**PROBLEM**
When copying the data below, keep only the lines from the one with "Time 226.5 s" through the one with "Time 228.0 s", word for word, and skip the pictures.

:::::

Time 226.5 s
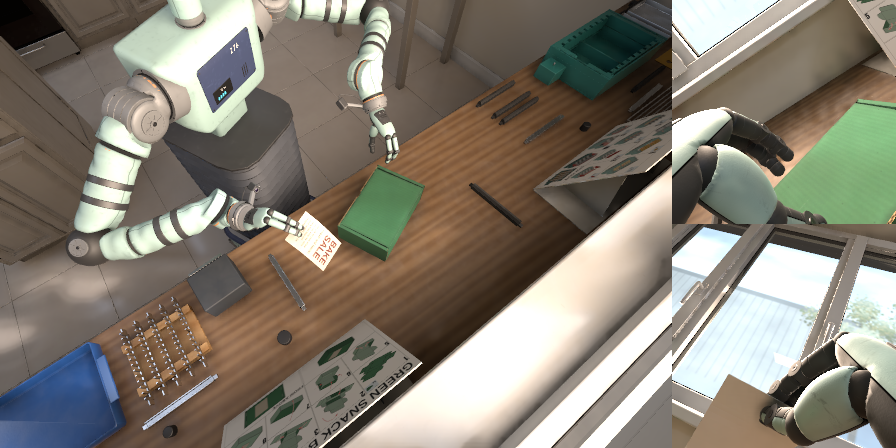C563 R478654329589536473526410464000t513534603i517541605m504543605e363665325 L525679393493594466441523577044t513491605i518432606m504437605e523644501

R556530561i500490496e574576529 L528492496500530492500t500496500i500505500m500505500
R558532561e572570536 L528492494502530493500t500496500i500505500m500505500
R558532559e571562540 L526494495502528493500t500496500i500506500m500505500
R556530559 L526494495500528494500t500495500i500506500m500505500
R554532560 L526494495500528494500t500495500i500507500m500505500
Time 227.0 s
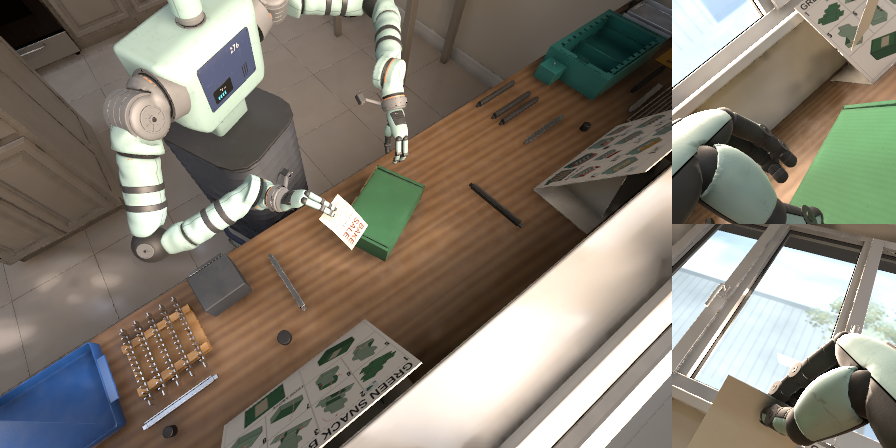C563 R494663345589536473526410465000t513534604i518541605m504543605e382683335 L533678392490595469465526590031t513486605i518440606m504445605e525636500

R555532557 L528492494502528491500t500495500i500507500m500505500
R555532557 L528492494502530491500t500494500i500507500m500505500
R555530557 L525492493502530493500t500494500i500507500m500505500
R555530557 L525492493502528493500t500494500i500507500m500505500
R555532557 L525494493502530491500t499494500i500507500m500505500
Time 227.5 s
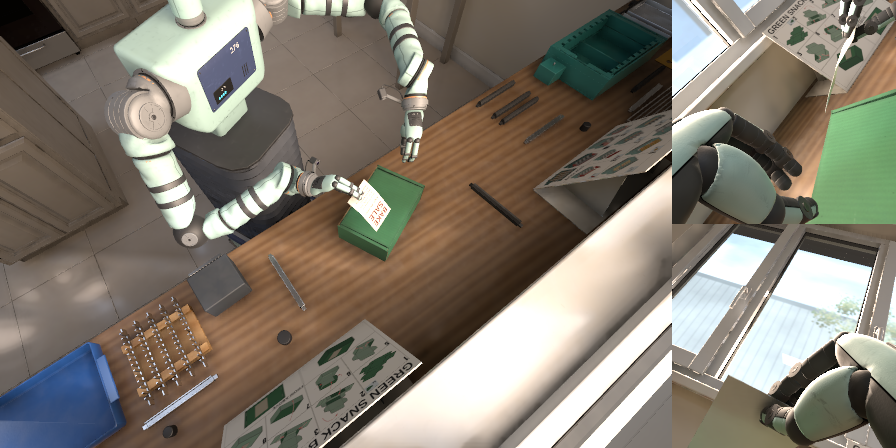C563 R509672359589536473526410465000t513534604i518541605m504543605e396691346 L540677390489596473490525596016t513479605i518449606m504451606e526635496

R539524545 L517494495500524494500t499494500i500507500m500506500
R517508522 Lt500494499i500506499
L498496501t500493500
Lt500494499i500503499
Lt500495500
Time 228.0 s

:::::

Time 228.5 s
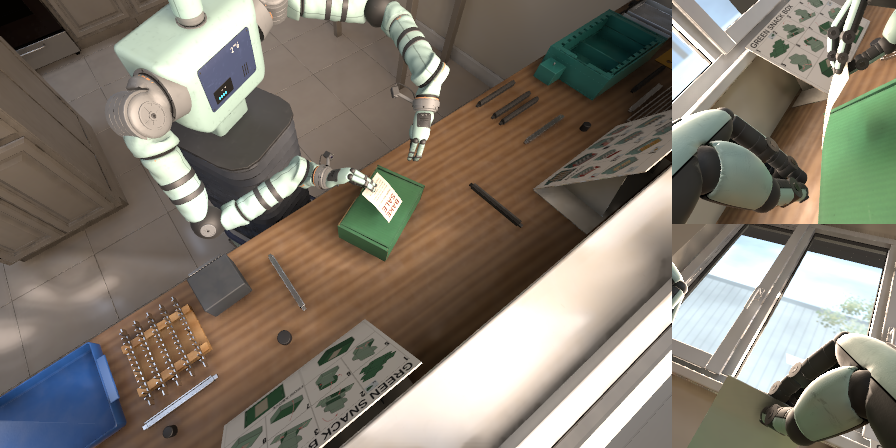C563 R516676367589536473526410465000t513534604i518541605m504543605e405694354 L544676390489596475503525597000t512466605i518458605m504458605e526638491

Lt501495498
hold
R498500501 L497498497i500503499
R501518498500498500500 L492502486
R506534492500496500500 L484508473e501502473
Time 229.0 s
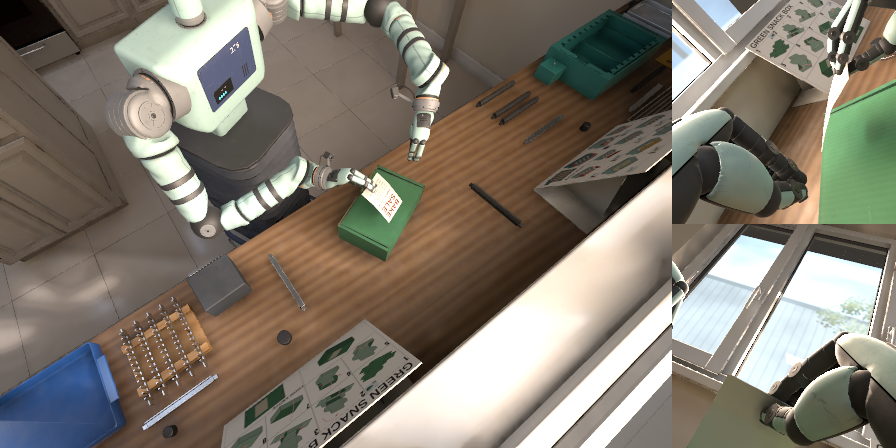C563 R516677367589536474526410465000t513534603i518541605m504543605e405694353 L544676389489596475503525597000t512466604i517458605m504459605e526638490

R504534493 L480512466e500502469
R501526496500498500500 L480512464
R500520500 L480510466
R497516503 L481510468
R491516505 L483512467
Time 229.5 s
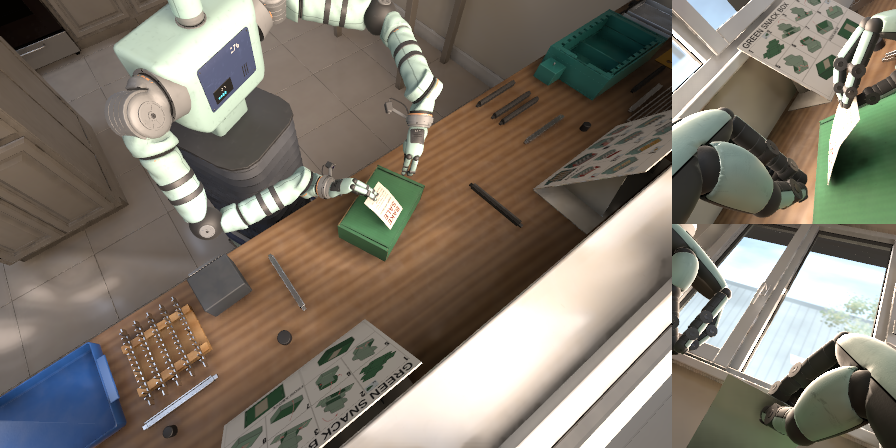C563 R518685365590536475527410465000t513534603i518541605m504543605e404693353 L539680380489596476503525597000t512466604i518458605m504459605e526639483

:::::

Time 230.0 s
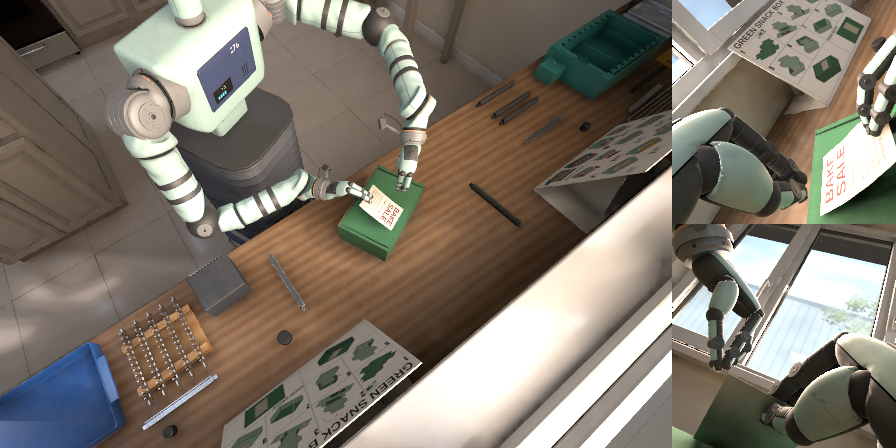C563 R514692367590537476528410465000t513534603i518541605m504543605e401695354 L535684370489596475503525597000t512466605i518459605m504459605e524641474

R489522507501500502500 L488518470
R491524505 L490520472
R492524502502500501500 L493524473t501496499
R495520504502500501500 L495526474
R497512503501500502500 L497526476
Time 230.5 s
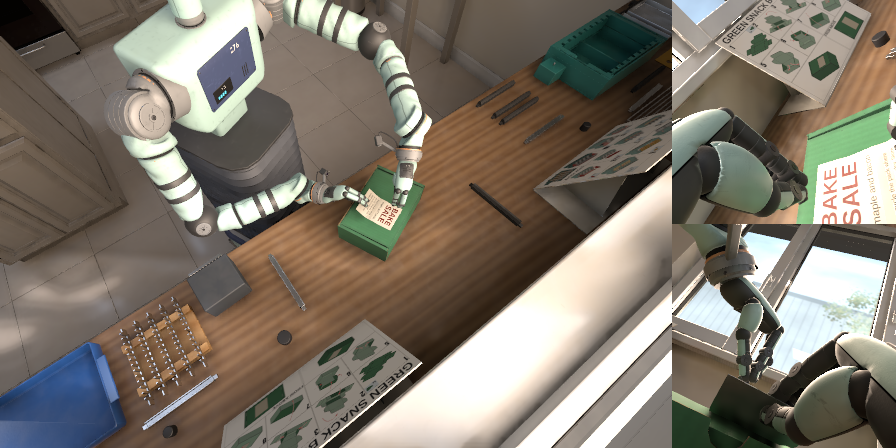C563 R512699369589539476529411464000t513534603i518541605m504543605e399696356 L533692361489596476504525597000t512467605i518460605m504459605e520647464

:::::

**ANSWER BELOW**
Time 226.5 s
C563 R478654329589536473526410464000t513534603i517541605m504543605e363665325 L525679393493594466441523577044t513491605i518432606m504437605e523644501

R556530561i500490496e574576529 L528492496500530492500t500496500i500505500m500505500
R558532561e572570536 L528492494502530493500t500496500i500505500m500505500
R558532559e571562540 L526494495502528493500t500496500i500506500m500505500
R556530559 L526494495500528494500t500495500i500506500m500505500
R554532560 L526494495500528494500t500495500i500507500m500505500
Time 227.0 s
C563 R494663345589536473526410465000t513534604i518541605m504543605e382683335 L533678392490595469465526590031t513486605i518440606m504445605e525636500

R555532557 L528492494502528491500t500495500i500507500m500505500
R555532557 L528492494502530491500t500494500i500507500m500505500
R555530557 L525492493502530493500t500494500i500507500m500505500
R555530557 L525492493502528493500t500494500i500507500m500505500
R555532557 L525494493502530491500t499494500i500507500m500505500
Time 227.5 s
C563 R509672359589536473526410465000t513534604i518541605m504543605e396691346 L540677390489596473490525596016t513479605i518449606m504451606e526635496

R539524545 L517494495500524494500t499494500i500507500m500506500
R517508522 Lt500494499i500506499
L498496501t500493500
Lt500494499i500503499
Lt500495500
Time 228.0 s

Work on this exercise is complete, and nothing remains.